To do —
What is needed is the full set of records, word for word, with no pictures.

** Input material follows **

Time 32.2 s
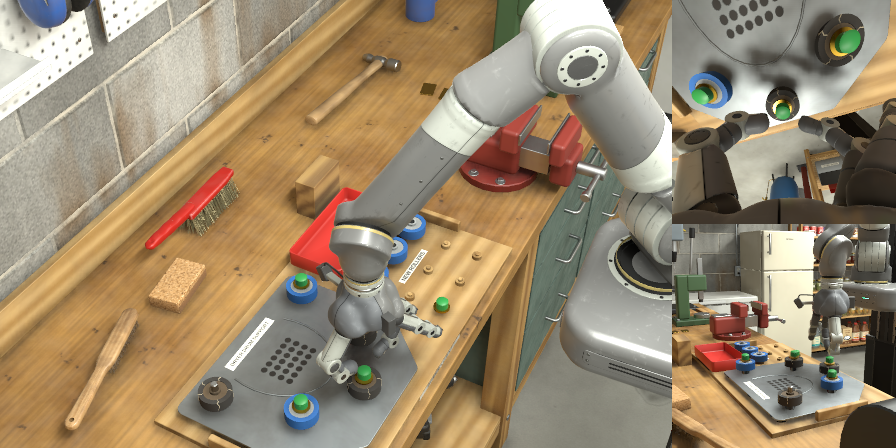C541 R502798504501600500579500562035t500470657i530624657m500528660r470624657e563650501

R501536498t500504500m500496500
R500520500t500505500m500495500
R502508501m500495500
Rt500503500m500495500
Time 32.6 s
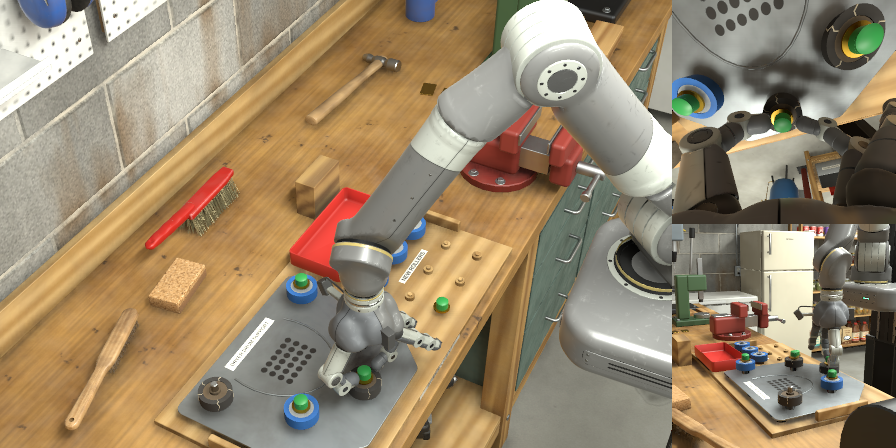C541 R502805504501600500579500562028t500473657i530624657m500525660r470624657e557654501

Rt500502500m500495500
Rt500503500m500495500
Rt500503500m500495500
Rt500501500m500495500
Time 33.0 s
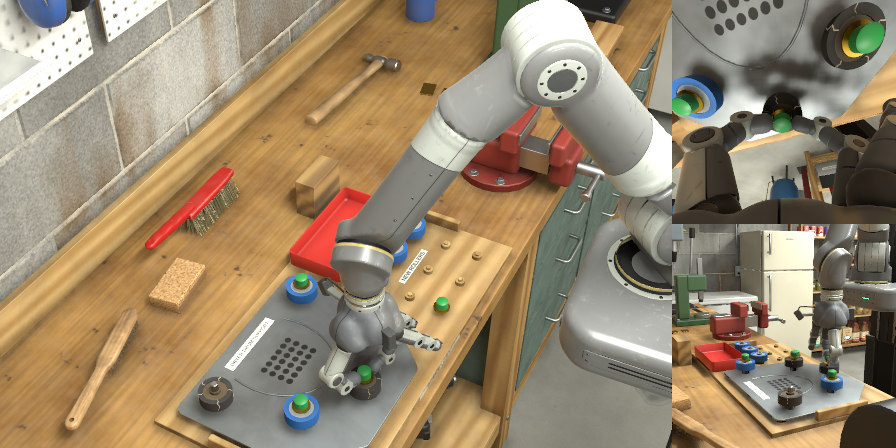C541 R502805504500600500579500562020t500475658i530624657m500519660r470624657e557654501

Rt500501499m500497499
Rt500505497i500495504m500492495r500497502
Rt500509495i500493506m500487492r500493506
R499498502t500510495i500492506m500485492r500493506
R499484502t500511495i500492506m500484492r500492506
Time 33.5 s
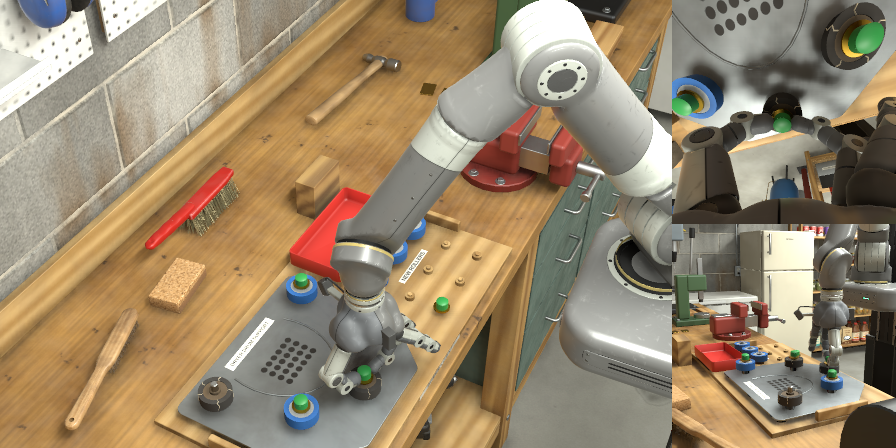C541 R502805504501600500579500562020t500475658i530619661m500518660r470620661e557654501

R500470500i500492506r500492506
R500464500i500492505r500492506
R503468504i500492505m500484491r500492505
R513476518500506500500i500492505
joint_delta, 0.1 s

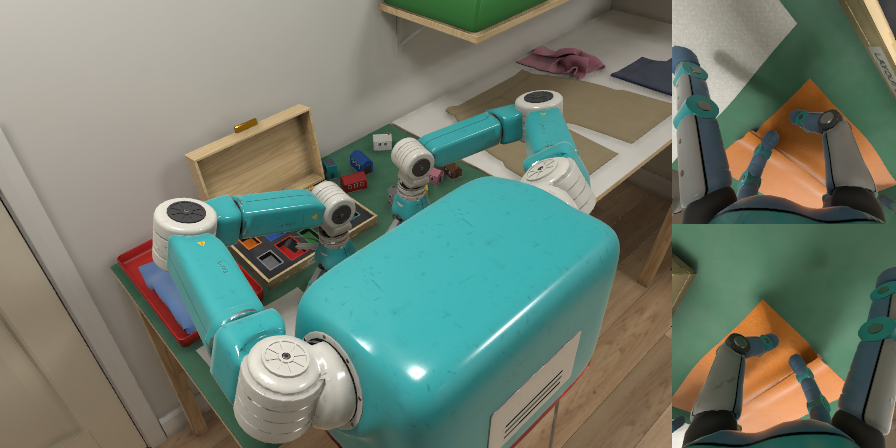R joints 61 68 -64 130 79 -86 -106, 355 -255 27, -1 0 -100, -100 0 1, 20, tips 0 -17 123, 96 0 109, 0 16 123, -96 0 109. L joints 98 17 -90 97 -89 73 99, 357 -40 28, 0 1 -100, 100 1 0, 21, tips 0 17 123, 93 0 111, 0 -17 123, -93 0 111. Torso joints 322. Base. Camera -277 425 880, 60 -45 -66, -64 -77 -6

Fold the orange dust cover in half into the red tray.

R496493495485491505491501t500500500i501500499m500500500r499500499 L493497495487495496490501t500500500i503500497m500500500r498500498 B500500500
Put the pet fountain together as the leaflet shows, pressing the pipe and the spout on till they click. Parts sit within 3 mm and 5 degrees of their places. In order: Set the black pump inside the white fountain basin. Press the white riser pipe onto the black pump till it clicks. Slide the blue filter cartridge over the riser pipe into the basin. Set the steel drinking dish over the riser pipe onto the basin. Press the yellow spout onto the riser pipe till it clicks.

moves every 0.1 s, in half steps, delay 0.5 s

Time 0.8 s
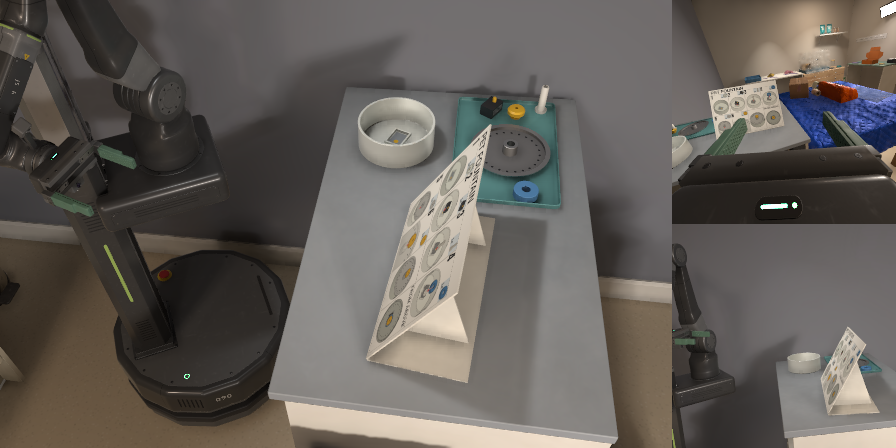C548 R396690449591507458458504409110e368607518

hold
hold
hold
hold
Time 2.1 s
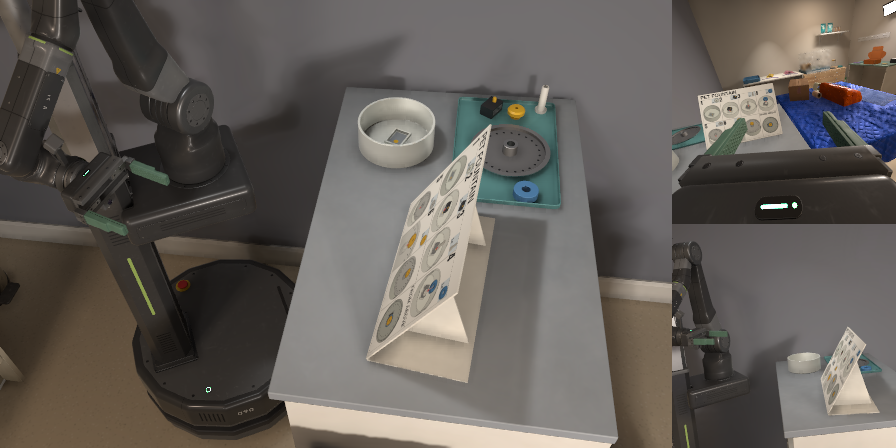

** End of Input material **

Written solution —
Time 32.2 s
C541 R502798504501600500579500562035t500470657i530624657m500528660r470624657e563650501

R501536498t500504500m500496500
R500520500t500505500m500495500
R502508501m500495500
Rt500503500m500495500
Time 32.6 s
C541 R502805504501600500579500562028t500473657i530624657m500525660r470624657e557654501

Rt500502500m500495500
Rt500503500m500495500
Rt500503500m500495500
Rt500501500m500495500
Time 33.0 s
C541 R502805504500600500579500562020t500475658i530624657m500519660r470624657e557654501

Rt500501499m500497499
Rt500505497i500495504m500492495r500497502
Rt500509495i500493506m500487492r500493506
R499498502t500510495i500492506m500485492r500493506
R499484502t500511495i500492506m500484492r500492506
Time 33.5 s
C541 R502805504501600500579500562020t500475658i530619661m500518660r470620661e557654501

R500470500i500492506r500492506
R500464500i500492505r500492506
R503468504i500492505m500484491r500492505
R513476518500506500500i500492505
joint_delta, 0.1 s

R joints 61 68 -64 130 79 -86 -106, 355 -255 27, -1 0 -100, -100 0 1, 20, tips 0 -17 123, 96 0 109, 0 16 123, -96 0 109. L joints 98 17 -90 97 -89 73 99, 357 -40 28, 0 1 -100, 100 1 0, 21, tips 0 17 123, 93 0 111, 0 -17 123, -93 0 111. Torso joints 322. Base. Camera -277 425 880, 60 -45 -66, -64 -77 -6

Fold the orange dust cover in half into the red tray.

R496493495485491505491501t500500500i501500499m500500500r499500499 L493497495487495496490501t500500500i503500497m500500500r498500498 B500500500
Put the pet fountain together as the leaflet shows, pressing the pipe and the spout on till they click. Parts sit within 3 mm and 5 degrees of their places. In order: Set the black pump inside the white fountain basin. Press the white riser pipe onto the black pump till it clicks. Slide the blue filter cartridge over the riser pipe into the basin. Set the steel drinking dish over the riser pipe onto the basin. Press the yellow spout onto the riser pipe till it clicks.

moves every 0.1 s, in half steps, delay 0.5 s

Time 0.8 s
C548 R396690449591507458458504409110e368607518

hold
hold
hold
hold
Time 2.1 s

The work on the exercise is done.